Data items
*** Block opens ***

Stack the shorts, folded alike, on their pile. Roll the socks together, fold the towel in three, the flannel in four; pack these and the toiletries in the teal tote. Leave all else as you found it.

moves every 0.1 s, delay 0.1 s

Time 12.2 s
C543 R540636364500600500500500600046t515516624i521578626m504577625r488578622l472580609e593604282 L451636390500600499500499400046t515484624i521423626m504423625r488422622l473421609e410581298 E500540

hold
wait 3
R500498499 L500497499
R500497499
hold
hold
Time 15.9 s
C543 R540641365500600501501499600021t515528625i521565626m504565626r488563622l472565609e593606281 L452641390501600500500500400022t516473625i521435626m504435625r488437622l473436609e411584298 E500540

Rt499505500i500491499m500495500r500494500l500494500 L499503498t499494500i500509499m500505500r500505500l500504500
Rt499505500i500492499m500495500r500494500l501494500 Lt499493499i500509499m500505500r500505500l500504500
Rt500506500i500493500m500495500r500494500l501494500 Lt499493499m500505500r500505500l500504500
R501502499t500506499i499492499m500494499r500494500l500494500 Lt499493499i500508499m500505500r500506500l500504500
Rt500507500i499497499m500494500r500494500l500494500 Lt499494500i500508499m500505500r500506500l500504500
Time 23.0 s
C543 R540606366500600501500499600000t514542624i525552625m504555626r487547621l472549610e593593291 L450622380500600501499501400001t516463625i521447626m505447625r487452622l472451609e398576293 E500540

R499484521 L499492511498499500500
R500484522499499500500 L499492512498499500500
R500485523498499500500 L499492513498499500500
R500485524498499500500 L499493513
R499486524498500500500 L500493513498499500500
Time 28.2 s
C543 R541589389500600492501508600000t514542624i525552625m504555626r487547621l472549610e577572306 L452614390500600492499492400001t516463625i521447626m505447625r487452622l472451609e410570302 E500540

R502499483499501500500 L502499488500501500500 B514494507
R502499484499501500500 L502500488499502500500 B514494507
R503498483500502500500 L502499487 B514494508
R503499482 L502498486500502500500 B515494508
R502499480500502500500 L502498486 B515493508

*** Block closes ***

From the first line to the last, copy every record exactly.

Stack the shorts, folded alike, on their pile. Roll the socks together, fold the towel in three, the flannel in four; pack these and the toiletries in the teal tote. Leave all else as you found it.

moves every 0.1 s, delay 0.1 s

Time 12.2 s
C543 R540636364500600500500500600046t515516624i521578626m504577625r488578622l472580609e593604282 L451636390500600499500499400046t515484624i521423626m504423625r488422622l473421609e410581298 E500540

hold
wait 3
R500498499 L500497499
R500497499
hold
hold
Time 15.9 s
C543 R540641365500600501501499600021t515528625i521565626m504565626r488563622l472565609e593606281 L452641390501600500500500400022t516473625i521435626m504435625r488437622l473436609e411584298 E500540

Rt499505500i500491499m500495500r500494500l500494500 L499503498t499494500i500509499m500505500r500505500l500504500
Rt499505500i500492499m500495500r500494500l501494500 Lt499493499i500509499m500505500r500505500l500504500
Rt500506500i500493500m500495500r500494500l501494500 Lt499493499m500505500r500505500l500504500
R501502499t500506499i499492499m500494499r500494500l500494500 Lt499493499i500508499m500505500r500506500l500504500
Rt500507500i499497499m500494500r500494500l500494500 Lt499494500i500508499m500505500r500506500l500504500
Time 23.0 s
C543 R540606366500600501500499600000t514542624i525552625m504555626r487547621l472549610e593593291 L450622380500600501499501400001t516463625i521447626m505447625r487452622l472451609e398576293 E500540

R499484521 L499492511498499500500
R500484522499499500500 L499492512498499500500
R500485523498499500500 L499492513498499500500
R500485524498499500500 L499493513
R499486524498500500500 L500493513498499500500
Time 28.2 s
C543 R541589389500600492501508600000t514542624i525552625m504555626r487547621l472549610e577572306 L452614390500600492499492400001t516463625i521447626m505447625r487452622l472451609e410570302 E500540

R502499483499501500500 L502499488500501500500 B514494507
R502499484499501500500 L502500488499502500500 B514494507
R503498483500502500500 L502499487 B514494508
R503499482 L502498486500502500500 B515494508
R502499480500502500500 L502498486 B515493508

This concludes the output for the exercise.